DOUGHNUTS
I SEEK the high-class eating joint, when my old stomach gives a wrench, and there the waiters proudly point to bills of fare got up in French. I order this, and order that, in eagerness my face to feed, and oftentimes I break a slat pronouncing words I cannot read. And as I eat the costly greens, prepared by an imported cook, to other times and other scenes with reminiscent eyes I look. My mother never was in France, no foreign jargon did she speak, but how I used to sing and dance when she made doughnuts once a week! Oh, they were crisp and brown and sweet, and they were luscious and sublime, and I could stand around and eat a half a bushel at a time. The doughnuts that our mothers made! They were the goods, they were the stuff; we used to eat them with a spade and simply couldn’t get enough. And when I face imported grub, all loaded down with Choctaw names, I sigh and wish I had a tub of doughnuts, made by old-time dames. I do not care for fancy frills, but when the doughnut dish appears, I kick my hind feet o’er the thills, and whoop for joy, and wag my ears.
THE ILL WIND
THE cold wet rain kept sloshing down, and flooded yard and street.
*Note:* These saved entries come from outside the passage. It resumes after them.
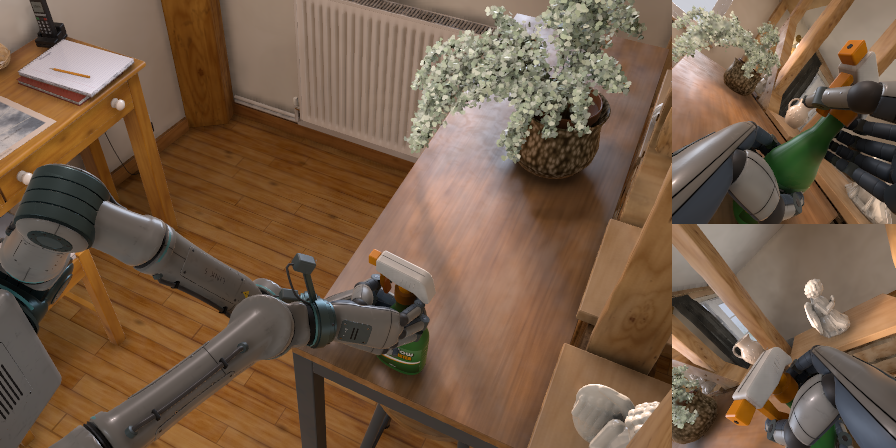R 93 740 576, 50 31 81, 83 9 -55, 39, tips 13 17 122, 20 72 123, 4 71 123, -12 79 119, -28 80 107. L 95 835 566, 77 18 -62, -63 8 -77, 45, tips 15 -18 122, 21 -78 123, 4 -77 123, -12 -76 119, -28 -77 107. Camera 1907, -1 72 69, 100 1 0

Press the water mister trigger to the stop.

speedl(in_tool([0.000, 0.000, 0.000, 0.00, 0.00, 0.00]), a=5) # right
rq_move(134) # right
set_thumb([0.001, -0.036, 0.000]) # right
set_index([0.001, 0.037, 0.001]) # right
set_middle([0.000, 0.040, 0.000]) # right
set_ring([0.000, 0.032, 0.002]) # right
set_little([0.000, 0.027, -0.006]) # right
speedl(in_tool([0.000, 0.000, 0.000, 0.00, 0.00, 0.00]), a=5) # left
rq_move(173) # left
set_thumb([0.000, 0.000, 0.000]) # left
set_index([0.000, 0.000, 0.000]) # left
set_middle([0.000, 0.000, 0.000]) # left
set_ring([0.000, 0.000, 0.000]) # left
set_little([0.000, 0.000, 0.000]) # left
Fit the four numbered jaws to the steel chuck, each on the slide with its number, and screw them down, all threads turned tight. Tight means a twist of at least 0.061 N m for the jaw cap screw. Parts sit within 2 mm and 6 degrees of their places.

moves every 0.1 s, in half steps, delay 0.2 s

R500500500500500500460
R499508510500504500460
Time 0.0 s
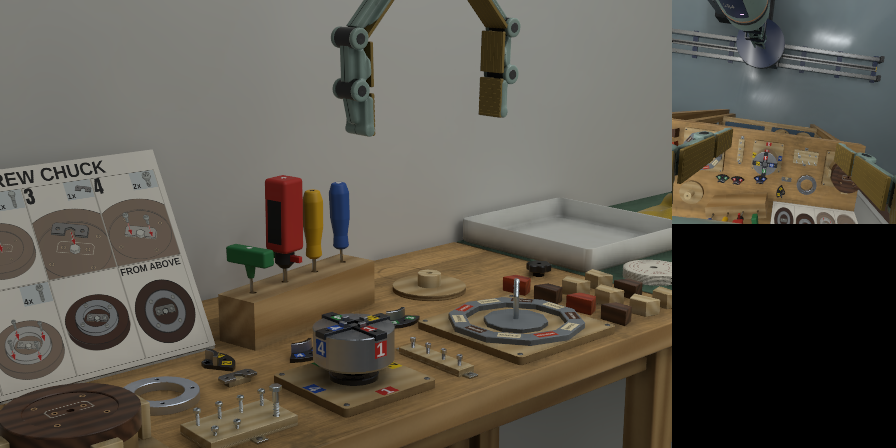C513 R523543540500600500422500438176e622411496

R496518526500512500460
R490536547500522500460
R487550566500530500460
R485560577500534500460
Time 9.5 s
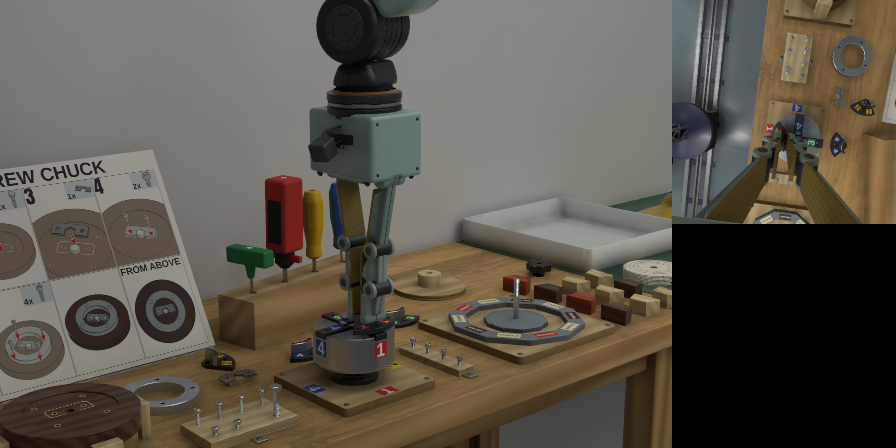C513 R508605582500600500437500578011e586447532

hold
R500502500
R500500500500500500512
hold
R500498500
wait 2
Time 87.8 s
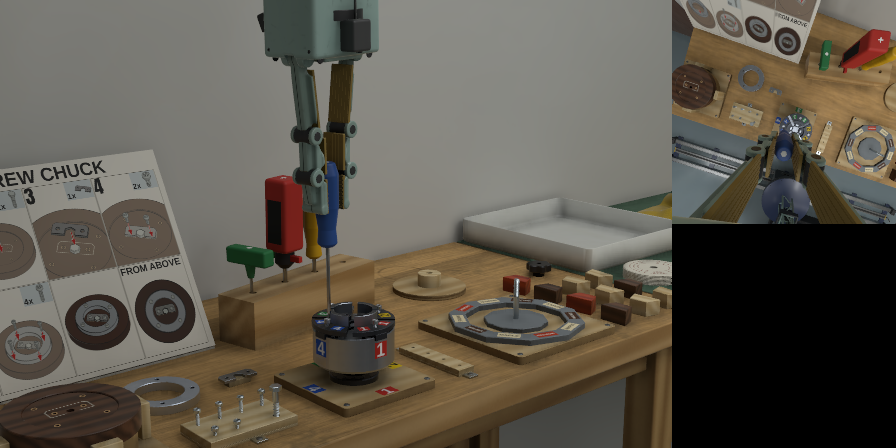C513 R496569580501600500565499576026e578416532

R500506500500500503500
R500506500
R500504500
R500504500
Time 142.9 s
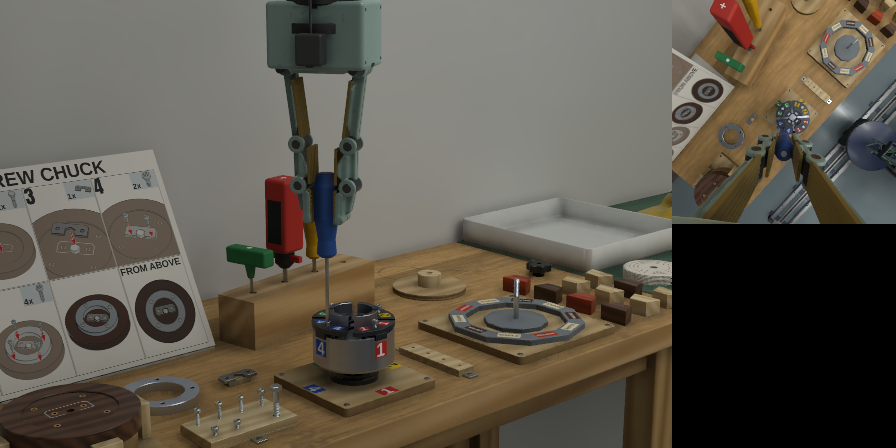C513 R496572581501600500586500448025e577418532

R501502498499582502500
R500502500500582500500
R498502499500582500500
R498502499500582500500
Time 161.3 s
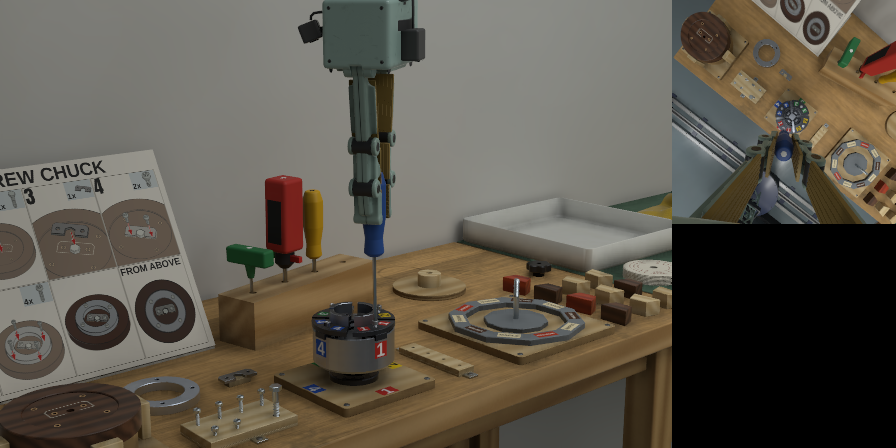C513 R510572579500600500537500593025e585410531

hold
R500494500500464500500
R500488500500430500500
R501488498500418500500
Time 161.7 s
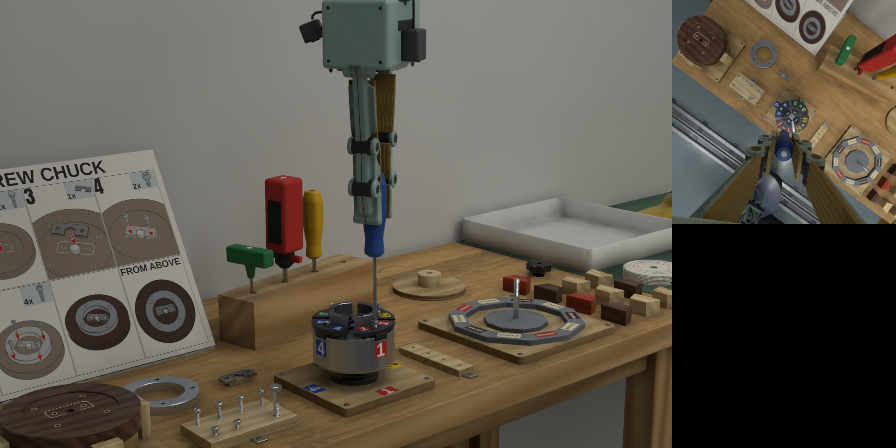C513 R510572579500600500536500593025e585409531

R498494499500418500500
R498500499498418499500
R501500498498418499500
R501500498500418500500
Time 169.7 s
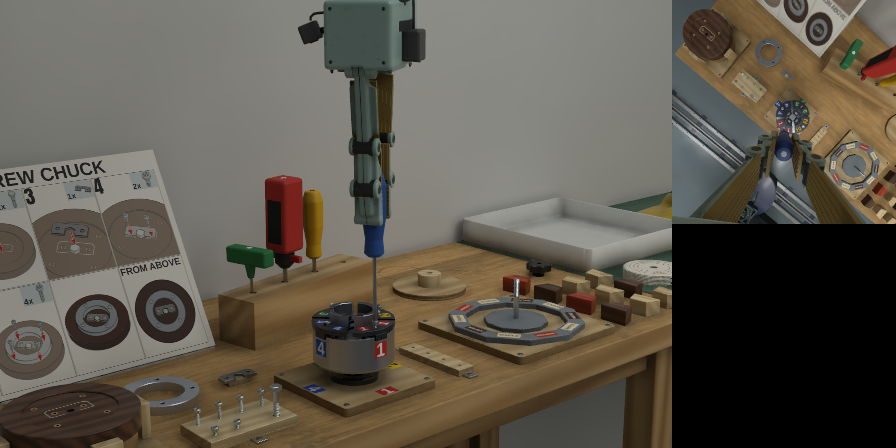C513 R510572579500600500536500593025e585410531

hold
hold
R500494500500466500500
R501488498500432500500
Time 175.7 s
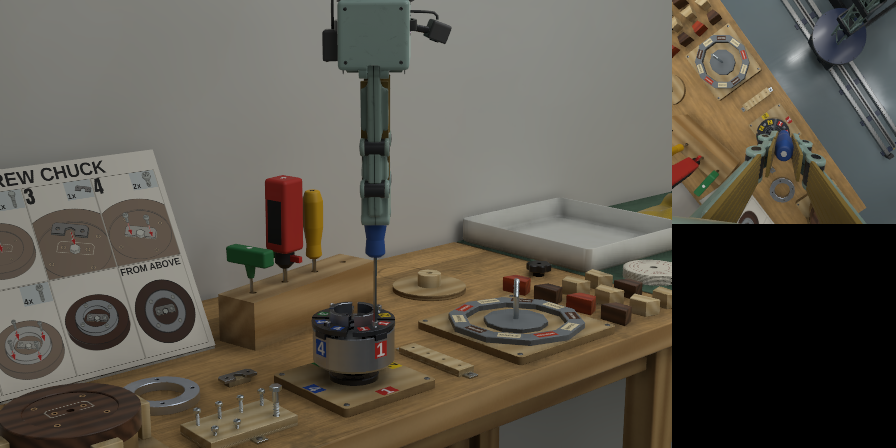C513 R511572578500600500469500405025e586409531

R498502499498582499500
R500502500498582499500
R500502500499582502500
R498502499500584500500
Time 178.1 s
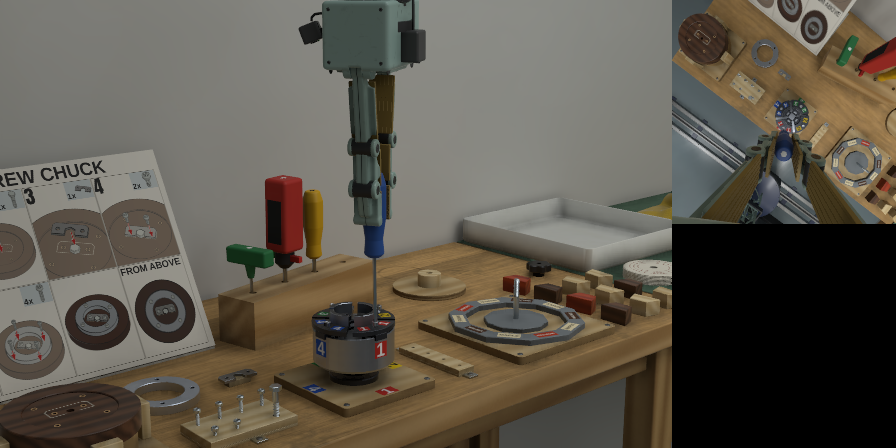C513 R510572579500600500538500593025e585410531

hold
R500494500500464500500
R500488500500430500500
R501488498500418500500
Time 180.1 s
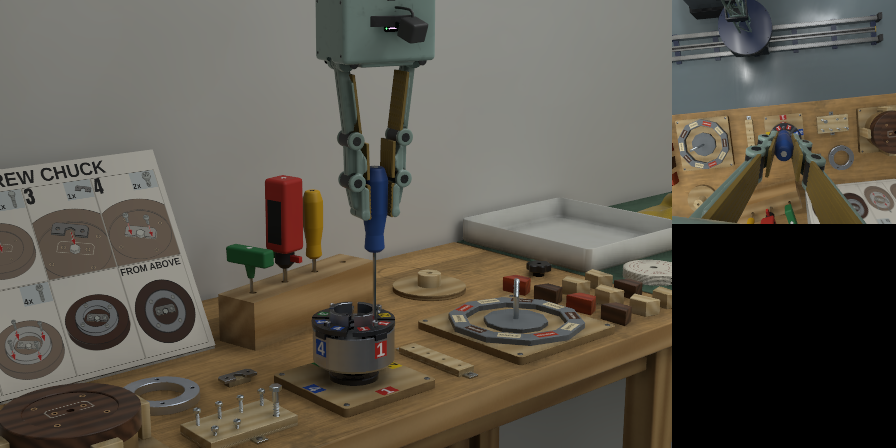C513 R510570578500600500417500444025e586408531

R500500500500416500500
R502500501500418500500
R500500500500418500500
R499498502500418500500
My uncle cried: “Don’t sigh and frown! It’s splendid for the wheat!” I slipped and fell upon the ice, and made my forehead bleed. “Gee whiz!” cried uncle, “this is nice! Just what the icemen need!” A windstorm blew my whiskers off while I was writing odes. My uncle said: “Don’t scowl and scoff—’twill dry the muddy roads!” If fire my dwelling should destroy, or waters wash it hence, my uncle would exclaim, with joy: “You still have got your fence!” When I was lying, sick to death, expecting every day that I must draw my final breath, I heard my uncle say, “Our undertaker is a jo, and if away you fade, it ought to cheer you up to know that you will help his trade.” And if we study uncle’s graft, we find it good and fair; how often, when we might have laughed, we wept and tore our hair! Such logic from this blooming land should drive away all woe; the thing that’s hard for you to stand, is good for Richard Roe.
APPROACH OF SPRING
THE spring will soon be here; the snow will disappear; the hens will cluck, the colts will buck, as will the joyous steer. How sweet an April morn! The whole world seems reborn; and ancient men waltz round again and laugh their years to scorn. And grave and sober dames forsake their quilting frames, and cut up rough, play blind man’s buff, and kindred cheerful games. The pastors hate to preach; the teachers hate to teach; they’d like to play baseball all day, or on the bleachers bleach. The lawyer tires of law; the windsmith rests his jaw; they’d fain forget the toil and sweat, and play among the straw. The spring’s the time for play; let’s put our work away, with joyous spiels kick up our heels, e’en though we’re old and gray. You see old Dobbin trot around the barnyard lot, with flashing eye and tail on high, his burdens all forgot. You see the muley cow that’s old and feeble now, turn somersaults and prance and waltz, and stand upon her brow. The rooster, old is he, and crippled as can be, yet on his toes he stands and crows “My Country, ’Tis of Thee.” Shall we inspired galoots have less style than the brutes? Oh, let us rise and fill the skies with echoing toot-toots.